Storia e design
La Jaguar XK8 arriva sul mercato nell'autunno del 1996 con l'obiettivo di riportare freschezza ed emozione nella gamma sportiva del marchio, dopo i ventun anni di onorata carriera della XJS. Il disegno, curato da Fergus Pollock sotto la supervisione di Geoff Lawson, riprende apertamente le proporzioni e i volumi della E-type, reinterpretandoli con superfici più tese e moderne.
La vettura viene proposta fin dal lancio in due configurazioni di carrozzeria, coupé e cabriolet, entrambe assemblate nello storico stabilimento di Browns Lane, a Coventry. Il debutto avvenne con una messinscena che richiamava proprio la presentazione della E-type, avvenuta trentacinque anni prima nello stesso salone svizzero.
Motore
V8 AJ-V8, 4.0 litri (poi 4.2 litri), aspirato o sovralimentato con compressore volumetrico
Motori e versioni
L'elemento più innovativo della XK8 è il motore: l'AJ-V8, primo propulsore a otto cilindri mai installato su una Jaguar di serie. Si tratta di un'unità interamente in alluminio, con doppio albero a camme in testa per bancata e 32 valvole, inizialmente proposta con cilindrata di 4,0 litri e una potenza dell'ordine di 290 CV.

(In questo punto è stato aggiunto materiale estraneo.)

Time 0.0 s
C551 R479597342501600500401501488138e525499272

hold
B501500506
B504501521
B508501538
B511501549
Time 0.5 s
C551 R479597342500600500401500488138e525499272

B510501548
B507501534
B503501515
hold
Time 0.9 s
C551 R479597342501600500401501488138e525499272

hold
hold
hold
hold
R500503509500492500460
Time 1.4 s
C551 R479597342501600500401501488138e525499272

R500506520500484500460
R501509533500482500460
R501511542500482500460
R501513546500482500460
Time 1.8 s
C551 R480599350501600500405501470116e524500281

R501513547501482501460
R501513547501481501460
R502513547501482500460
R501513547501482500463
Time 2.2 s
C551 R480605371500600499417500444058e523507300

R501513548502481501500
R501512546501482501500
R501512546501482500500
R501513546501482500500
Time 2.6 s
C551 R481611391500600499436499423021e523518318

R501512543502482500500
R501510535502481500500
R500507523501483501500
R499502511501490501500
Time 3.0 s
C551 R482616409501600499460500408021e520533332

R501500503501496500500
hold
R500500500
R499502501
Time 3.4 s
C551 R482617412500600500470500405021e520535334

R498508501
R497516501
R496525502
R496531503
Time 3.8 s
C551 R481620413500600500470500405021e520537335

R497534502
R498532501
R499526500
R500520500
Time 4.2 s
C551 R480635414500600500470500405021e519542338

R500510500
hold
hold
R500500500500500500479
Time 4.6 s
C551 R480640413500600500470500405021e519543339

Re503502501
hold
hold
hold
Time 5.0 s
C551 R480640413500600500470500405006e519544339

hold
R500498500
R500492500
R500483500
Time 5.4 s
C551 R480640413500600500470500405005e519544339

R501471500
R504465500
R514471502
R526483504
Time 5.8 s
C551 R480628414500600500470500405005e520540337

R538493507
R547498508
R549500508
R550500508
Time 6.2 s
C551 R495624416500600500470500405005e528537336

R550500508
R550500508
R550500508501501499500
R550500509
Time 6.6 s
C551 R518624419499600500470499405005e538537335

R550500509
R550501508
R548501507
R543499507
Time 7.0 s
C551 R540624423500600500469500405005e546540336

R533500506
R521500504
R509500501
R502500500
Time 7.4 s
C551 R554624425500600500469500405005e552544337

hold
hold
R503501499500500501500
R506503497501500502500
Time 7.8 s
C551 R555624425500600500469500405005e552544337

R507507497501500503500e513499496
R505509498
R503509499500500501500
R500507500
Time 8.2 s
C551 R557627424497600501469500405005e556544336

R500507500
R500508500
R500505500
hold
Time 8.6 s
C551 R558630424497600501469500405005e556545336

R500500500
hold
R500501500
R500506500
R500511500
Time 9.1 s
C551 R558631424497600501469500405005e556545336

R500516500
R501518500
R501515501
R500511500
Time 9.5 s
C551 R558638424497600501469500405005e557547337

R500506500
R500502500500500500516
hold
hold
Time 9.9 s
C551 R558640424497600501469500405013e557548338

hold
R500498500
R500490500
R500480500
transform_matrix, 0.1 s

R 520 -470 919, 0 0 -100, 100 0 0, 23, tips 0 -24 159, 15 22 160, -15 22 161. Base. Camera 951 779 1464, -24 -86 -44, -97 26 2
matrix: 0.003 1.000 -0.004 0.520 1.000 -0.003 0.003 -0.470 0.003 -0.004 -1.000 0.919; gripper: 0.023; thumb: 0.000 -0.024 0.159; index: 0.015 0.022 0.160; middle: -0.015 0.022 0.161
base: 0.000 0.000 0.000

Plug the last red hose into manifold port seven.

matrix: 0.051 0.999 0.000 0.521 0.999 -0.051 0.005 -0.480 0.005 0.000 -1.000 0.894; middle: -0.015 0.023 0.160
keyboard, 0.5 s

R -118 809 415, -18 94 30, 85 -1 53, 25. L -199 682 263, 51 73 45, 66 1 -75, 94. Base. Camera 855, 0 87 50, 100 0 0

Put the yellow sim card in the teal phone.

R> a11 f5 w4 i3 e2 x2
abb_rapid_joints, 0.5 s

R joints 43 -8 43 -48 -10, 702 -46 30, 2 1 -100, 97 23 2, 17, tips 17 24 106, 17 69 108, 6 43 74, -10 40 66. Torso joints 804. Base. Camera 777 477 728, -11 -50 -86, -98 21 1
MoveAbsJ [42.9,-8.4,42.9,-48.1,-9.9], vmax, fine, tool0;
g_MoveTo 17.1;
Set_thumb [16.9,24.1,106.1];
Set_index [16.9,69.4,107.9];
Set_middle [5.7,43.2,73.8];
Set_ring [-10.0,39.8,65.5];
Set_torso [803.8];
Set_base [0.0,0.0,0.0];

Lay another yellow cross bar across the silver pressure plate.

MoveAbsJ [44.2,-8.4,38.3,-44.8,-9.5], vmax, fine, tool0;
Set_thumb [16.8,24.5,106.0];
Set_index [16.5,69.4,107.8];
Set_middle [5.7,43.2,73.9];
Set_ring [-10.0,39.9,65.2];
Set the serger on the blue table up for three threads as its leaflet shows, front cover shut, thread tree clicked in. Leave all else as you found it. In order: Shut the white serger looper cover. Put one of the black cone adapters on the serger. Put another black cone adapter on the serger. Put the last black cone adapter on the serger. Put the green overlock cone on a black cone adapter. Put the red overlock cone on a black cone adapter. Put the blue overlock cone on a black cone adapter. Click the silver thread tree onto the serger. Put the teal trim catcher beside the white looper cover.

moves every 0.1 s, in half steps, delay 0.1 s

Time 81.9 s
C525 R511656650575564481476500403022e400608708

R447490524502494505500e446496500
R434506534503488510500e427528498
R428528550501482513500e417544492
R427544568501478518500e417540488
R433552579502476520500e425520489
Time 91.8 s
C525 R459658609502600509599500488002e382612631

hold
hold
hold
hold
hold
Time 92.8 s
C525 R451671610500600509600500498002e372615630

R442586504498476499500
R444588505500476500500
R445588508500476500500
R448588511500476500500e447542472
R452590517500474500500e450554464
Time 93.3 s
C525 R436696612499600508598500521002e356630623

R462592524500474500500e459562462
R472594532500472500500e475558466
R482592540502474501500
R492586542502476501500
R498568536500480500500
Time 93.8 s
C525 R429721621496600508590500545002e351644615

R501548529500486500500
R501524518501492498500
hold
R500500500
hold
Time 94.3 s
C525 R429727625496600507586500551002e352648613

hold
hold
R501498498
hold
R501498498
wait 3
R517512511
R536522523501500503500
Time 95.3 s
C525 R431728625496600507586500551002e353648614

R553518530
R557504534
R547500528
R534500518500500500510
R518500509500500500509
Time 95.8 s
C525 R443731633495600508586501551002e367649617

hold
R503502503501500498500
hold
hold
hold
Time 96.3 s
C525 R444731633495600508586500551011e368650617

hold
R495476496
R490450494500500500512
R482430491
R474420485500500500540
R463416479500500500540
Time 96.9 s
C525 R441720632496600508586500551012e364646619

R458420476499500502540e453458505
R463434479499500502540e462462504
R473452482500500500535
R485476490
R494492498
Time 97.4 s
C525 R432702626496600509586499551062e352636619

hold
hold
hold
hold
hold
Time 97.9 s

- Nel 1998 debutta la XKR, variante sovralimentata con compressore volumetrico Eaton che porta la potenza fino a circa 370 CV, mantenendo però lo stesso limitatore elettronico di velocità della XK8 aspirata.
- Nel 2002 il motore viene aggiornato e portato a 4,2 litri, con la potenza della XK8 che sale fino a circa 300 CV e quella della XKR fino a circa 400 CV; contestualmente il cambio automatico a 5 rapporti lascia il posto a una nuova trasmissione a 6 rapporti.
- Nel 2004 arriva un ultimo aggiornamento estetico, con nuovi paraurti, cerchi in lega e calandra ridisegnata, che accompagna la gamma fino alla fine della produzione nel 2006.
Potenza
Da circa 290 CV della XK8 4.0 fino a circa 400 CV della XKR 4.2
Mercato dell'usato: pregi, difetti e affidabilità
Sul mercato dell'usato la Jaguar XK8 resta una delle gran turismo più accessibili per prestazioni e livello di comfort offerti, ma richiede attenzione in fase di acquisto. Le prime unità con motore 4,0 litri possono presentare guasti seri all'apparato di distribuzione, per cui gli appassionati consigliano generalmente di orientarsi sulle versioni con motore 4,2 litri introdotte dal 2002, meccanicamente più solide.
Va inoltre tenuta sotto controllo la manutenzione del cambio automatico, mentre la ricca dotazione elettrica ed elettronica, tipica delle Jaguar dell'epoca, può generare guasti non sempre semplici da diagnosticare e riparare. Il fascino della vettura, unito a un prezzo d'ingresso relativamente contenuto, la rende comunque una scelta interessante per chi cerca un'auto d'epoca recente da usare con regolarità.
Velocità massima
Limitata elettronicamente a 250 km/h
Serie speciali e produzione
Nel corso dei dieci anni di carriera la XK8 divenne, secondo i dati diffusi dallo stesso costruttore, la vettura sportiva venduta più rapidamente nella storia di Jaguar, con oltre 90.000 esemplari realizzati complessivamente tra XK8 e XKR, suddivisi tra coupé e cabriolet.
Il successo del modello portò anche alla realizzazione di alcune serie speciali in edizione limitata, pensate per celebrare ricorrenze del marchio o per offrire dotazioni e allestimenti esclusivi, apprezzate ancora oggi dal collezionismo.